Time series of physical climate variables. (a) Global mean screen temperature, (b) global mean precipitation, (c) thermosteric sea level anomaly, (d) North Atlantic meridional overturning circulation, (e) Northern Hemisphere September sea ice cover, and (f) Southern Hemisphere March sea ice cover. Data were smoothed using a 5-year running mean (except for Figure 2c).

[7] In the following section we report decadal-mean values along with their associated uncertainty ranges (90% confidence intervals). These ranges were estimated from internal climate variability in the pre-industrial control simulation under the assumption that variability is independent of the climate state.

3. Results and Discussion

3.1. Biogeochemical Changes

[8] The highest peak in atmospheric CO2 concentration (1409 ± 1 ppm) is reached in the PULSE experiment, in which the CO2 is emitted instantaneously (Figure 1c). In the A2+ and OVSHT experiments, the CO2 concentration peaks at similar values (823 ± 1 ppm and 866 ± 1 ppm, respectively) albeit at different times. In the UNSHT experiment, the maximum CO2 level is 697 ± 1 ppm. This confirms the expected result that a higher CO2 emissions rate leads to a higher peak in atmospheric CO2 concentration [Maier-Reimer and Hasselmann, 1987; Eby et al., 2009]. The reason is that CO2 uptake by carbon sinks cannot keep up with faster CO2 emission rates. Also, the similarity of the peaks in the A2+ and OVSHT experiments suggests that the peak CO2 concentration is determined not only by the emission rate (which is higher in the A2+ case), but also the duration of emissions (which is longer in the OVSHT case). The CO2 level at the end of the simulation (647 ± 1 ppm) is approximately independent of the emissions trajectory. The same CO2 level is not reached immediately after cessation of CO2 emissions: for example, the CO2 in the A2+ simulations converges to the CO2 level in the PULSE experiments only 100 years after emissions cease.

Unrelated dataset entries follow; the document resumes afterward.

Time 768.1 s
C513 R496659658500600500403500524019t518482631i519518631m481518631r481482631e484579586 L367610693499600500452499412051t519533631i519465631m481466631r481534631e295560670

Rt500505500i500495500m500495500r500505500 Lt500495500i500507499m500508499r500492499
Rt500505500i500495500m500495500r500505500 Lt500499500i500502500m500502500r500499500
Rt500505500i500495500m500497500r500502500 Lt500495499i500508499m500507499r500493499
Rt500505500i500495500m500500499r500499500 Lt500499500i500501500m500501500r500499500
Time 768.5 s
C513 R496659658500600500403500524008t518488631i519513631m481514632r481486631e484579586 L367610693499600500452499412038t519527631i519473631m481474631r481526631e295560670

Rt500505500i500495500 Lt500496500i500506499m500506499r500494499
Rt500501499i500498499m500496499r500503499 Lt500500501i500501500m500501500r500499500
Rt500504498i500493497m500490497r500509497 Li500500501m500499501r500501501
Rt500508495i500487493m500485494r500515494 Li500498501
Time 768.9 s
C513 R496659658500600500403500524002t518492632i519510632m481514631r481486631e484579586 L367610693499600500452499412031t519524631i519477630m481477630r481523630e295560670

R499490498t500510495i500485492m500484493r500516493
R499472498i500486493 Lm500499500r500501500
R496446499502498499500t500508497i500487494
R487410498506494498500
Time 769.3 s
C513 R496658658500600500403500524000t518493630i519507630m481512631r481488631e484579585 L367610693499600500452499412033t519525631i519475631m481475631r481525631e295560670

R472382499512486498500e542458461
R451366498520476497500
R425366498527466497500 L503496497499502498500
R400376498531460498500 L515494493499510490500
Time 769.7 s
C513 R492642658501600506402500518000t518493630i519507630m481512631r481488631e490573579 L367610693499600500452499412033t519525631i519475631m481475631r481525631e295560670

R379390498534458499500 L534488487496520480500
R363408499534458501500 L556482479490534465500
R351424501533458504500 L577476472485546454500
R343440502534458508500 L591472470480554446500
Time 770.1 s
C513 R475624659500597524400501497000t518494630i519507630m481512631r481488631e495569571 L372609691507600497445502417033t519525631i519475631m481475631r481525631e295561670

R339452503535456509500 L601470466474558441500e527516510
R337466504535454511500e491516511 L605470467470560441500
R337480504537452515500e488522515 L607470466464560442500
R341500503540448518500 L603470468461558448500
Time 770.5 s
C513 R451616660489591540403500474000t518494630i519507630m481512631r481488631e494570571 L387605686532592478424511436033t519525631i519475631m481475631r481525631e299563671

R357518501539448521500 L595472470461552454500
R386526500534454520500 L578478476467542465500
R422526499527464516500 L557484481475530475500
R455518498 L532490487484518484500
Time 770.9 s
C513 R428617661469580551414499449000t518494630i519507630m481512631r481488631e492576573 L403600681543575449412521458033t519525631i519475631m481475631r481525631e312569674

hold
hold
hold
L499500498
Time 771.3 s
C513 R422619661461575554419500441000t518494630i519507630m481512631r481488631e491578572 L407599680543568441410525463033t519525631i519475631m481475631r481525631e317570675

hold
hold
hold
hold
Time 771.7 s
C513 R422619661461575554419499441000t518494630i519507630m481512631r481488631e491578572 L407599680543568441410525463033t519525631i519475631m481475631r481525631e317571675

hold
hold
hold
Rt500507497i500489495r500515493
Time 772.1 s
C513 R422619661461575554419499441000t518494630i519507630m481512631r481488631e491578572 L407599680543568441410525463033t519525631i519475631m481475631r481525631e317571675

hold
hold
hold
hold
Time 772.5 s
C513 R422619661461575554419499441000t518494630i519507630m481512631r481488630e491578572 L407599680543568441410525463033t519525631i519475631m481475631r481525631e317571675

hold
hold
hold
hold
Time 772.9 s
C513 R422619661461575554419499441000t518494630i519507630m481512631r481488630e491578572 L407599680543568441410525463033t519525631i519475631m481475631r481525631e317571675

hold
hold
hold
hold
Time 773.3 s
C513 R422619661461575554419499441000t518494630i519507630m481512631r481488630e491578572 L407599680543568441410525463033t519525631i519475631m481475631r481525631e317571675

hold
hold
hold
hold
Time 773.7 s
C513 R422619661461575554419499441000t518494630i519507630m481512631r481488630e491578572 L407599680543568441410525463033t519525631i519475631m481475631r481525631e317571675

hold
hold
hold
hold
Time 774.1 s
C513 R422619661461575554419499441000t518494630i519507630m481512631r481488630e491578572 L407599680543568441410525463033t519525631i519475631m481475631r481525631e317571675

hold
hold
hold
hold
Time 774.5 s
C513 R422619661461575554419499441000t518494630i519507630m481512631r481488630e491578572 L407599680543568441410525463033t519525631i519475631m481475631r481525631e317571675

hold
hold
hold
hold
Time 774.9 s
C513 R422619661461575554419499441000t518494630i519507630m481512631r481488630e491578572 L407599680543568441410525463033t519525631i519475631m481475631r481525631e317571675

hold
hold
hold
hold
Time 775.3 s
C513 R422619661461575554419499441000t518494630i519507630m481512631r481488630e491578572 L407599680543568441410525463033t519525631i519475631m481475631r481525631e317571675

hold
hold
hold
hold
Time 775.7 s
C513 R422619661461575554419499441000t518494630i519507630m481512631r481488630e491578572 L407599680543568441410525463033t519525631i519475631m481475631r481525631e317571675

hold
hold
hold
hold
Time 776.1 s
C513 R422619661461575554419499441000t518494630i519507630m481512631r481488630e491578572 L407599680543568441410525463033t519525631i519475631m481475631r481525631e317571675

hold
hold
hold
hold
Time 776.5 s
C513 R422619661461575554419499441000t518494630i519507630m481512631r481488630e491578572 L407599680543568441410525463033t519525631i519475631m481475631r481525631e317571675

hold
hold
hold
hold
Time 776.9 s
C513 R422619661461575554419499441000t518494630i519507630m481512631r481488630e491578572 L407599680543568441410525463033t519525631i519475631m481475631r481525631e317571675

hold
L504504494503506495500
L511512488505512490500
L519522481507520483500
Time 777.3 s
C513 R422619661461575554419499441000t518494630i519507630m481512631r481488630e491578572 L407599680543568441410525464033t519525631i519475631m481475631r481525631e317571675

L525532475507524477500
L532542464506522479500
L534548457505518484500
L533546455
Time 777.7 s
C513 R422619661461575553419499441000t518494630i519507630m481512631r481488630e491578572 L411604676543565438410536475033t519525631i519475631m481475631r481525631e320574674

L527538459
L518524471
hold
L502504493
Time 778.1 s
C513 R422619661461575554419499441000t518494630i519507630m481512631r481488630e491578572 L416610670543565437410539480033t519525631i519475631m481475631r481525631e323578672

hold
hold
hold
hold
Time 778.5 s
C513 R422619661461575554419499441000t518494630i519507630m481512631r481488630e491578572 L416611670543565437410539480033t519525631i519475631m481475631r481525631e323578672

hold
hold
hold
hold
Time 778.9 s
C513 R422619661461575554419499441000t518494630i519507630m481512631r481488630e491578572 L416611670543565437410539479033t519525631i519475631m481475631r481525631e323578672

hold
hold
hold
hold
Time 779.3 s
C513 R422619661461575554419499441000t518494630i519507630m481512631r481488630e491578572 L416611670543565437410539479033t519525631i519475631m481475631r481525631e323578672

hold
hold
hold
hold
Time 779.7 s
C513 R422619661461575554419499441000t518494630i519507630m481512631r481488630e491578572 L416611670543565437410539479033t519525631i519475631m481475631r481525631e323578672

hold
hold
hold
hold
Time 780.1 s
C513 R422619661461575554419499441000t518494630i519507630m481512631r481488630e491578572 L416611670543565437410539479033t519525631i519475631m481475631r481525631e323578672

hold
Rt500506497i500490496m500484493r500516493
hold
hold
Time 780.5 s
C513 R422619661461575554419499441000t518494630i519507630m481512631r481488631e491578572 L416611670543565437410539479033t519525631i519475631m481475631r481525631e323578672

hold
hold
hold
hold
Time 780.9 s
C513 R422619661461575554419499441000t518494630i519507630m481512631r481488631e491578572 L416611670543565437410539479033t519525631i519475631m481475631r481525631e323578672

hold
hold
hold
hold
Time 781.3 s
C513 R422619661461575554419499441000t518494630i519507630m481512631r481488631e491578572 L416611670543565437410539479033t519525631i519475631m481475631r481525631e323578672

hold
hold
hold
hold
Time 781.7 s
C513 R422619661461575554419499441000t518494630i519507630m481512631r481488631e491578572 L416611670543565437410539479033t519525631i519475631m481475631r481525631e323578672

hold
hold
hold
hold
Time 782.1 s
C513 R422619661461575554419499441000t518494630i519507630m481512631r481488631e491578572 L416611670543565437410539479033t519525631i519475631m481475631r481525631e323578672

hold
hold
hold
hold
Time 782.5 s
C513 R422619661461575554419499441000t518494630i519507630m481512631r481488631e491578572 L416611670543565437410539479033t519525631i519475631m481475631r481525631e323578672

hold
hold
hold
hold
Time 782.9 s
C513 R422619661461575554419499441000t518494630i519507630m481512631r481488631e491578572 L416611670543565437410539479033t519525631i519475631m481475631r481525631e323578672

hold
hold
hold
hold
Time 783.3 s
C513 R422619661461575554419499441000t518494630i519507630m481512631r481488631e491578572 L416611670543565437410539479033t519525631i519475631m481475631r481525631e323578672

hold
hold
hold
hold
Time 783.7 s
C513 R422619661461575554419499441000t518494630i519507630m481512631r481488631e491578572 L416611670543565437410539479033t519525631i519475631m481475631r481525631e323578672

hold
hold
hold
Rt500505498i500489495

[9] Of the 2500 PgC of CO2 emitted, 1107 ± 3 PgC are sequestered on land and 671 ± 1 PgC in the ocean by the year 2400 in all simulations (Figures 1d and 1e). Initially, land CO2 uptake is rapid but gradually slows in all simulations, eventually becoming slightly negative (implying release of CO2 into the atmosphere) in response to declining CO2 concentration but constant surface air temperature (see Figure 2a). In contrast, the ocean continues to take up CO2, albeit at a lower rate, after the peak in CO2 concentration. Compared to similar experiments with other models [Plattner et al., 2008; Eby et al., 2009; Lowe et al., 2009], the land CO2 uptake in CanESM1 is somewhat stronger, and the ocean uptake is somewhat weaker, similar to its behavior over the 20th century [Arora et al., 2009].

[10] Because of its effect on marine ecosystems and fisheries [Cooley and Doney, 2009], surface ocean pH is a variable of interest. Surface pH is tightly coupled to atmospheric CO2 and, consequently, the pH minimum is dependent on the emissions pathway (Figure 1f), with deeper minima for higher CO2 emission rates. The pH minimum is least pronounced in the UNSHT experiment (7.82 ± 0.00) and very similar in the A2+ and OVSHT experiments (7.76 ± 0.00 and 7.74 ± 0.00, respectively). Consistent with the atmospheric CO2response, surface pH after 2300 is almost exactly the same in all experiments (7.84 ± 0.00). Another impact-relevant variable is net primary productivity, whose behavior closely resembles that of CO2 (Figure S1 in the auxiliary material).

3.2. Physical Changes

[11] After cessation of CO2emissions global mean temperature converges to the same value in all experiments (3.5 ± 0.1°C above pre-industrial) and remains approximately constant for several centuries (Figure 2a). This is consistent with earlier modelling studies, which showed that the temperature after elimination of CO2 emissions is approximately constant on centennial timescales [Matthews and Caldeira, 2008; Eby et al., 2009; Solomon et al., 2009; Lowe et al., 2009; Froelicher and Joos, 2010; Gillett et al., 2011]. This constancy of global mean temperature is due to the compensating effect of declining CO2 radiative forcing (cooling) and reduced ocean heat uptake (warming) [Eby et al., 2009], although the reason for this almost exact compensation remains unclear.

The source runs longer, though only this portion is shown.